One of the few Los Angeles-born composers working in Hollywood, Cliff Eidelman
(born 1964) began his formal musical training at the age of eight, studying the violin. After
experimenting with the jazz guitar, he trained at Santa Monica City College, where he received
his two commissions (the ballet Once Upon a Ruler and Celebration Symphony Overture
in Three Movements). After enrolling in the music program at USC, Eidelman received his
first lucky break into film scoring, with an offer to write for the feature film Magdalene.
Recorded with a stunningly large orchestra and choir in Europe, the score showcased Eidelman's
ability to write an epic and melodic score.

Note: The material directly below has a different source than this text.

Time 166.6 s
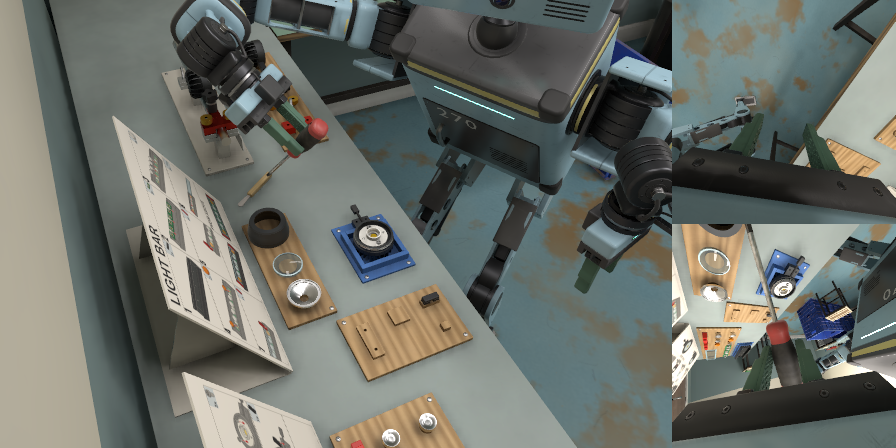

After providing an equally impressive score for
the WWII drama Triumph of the Spirit in 1989, Eidelman expanded beyond the television
venue in which had been concentrating and wrote his two fan favorite scores, Star Trek VI:
The Undiscovered Country and Christopher Columbus: The Discovery.

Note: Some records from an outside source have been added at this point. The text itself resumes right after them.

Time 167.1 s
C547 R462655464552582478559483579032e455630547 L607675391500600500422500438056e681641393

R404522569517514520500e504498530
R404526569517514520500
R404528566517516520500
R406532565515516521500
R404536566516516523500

Beginning in 1992, Eidelman began writing introspective and intimate scores for films of stronger
character orientation, and by 1998, it would be these scores by which the composer's talents
would be best known in the industry. For
Untamed Heart,
Leap of Faith,
My Girl
2,
A Simple Twist of Fate,
Now and Then, and
One True Thing, Eidelman
would compose and conduct minimalistic, but thematically rich scores, often with the piano as
the centerpiece of the work. Between 1989 and 1999, Eidelman also scored a multitude of telvision
films, including the 1989 HBO film
Dead Man Out (a score which was nominated for a Cable
Ace award), the dramatic 1996 telefilm
If These Walls Could Talk and the 1999 HBO
production of
Witness Protection.
In the 1990's, Eidelman also emerged as an equally talented conductor. With performing groups in Seattle
and Scotland, he has conducted numerous performances of film music, as well as his own compositions,
and most of which released on the Varèse Sarabande record label. During his entire career,
Eidelman has continued to write original pieces for the concert hall, including "Suite for Orchestra"
in 1996, "Five Pieces from Stage and Screen" in 1987, "The Creation Symphony" in 1995, and "The
Tempest" in 1996. Eidelman remained active in these endeavors even as his film scoring career
slowed in the 2000's, and the composer continued to reside in Santa Monica, California.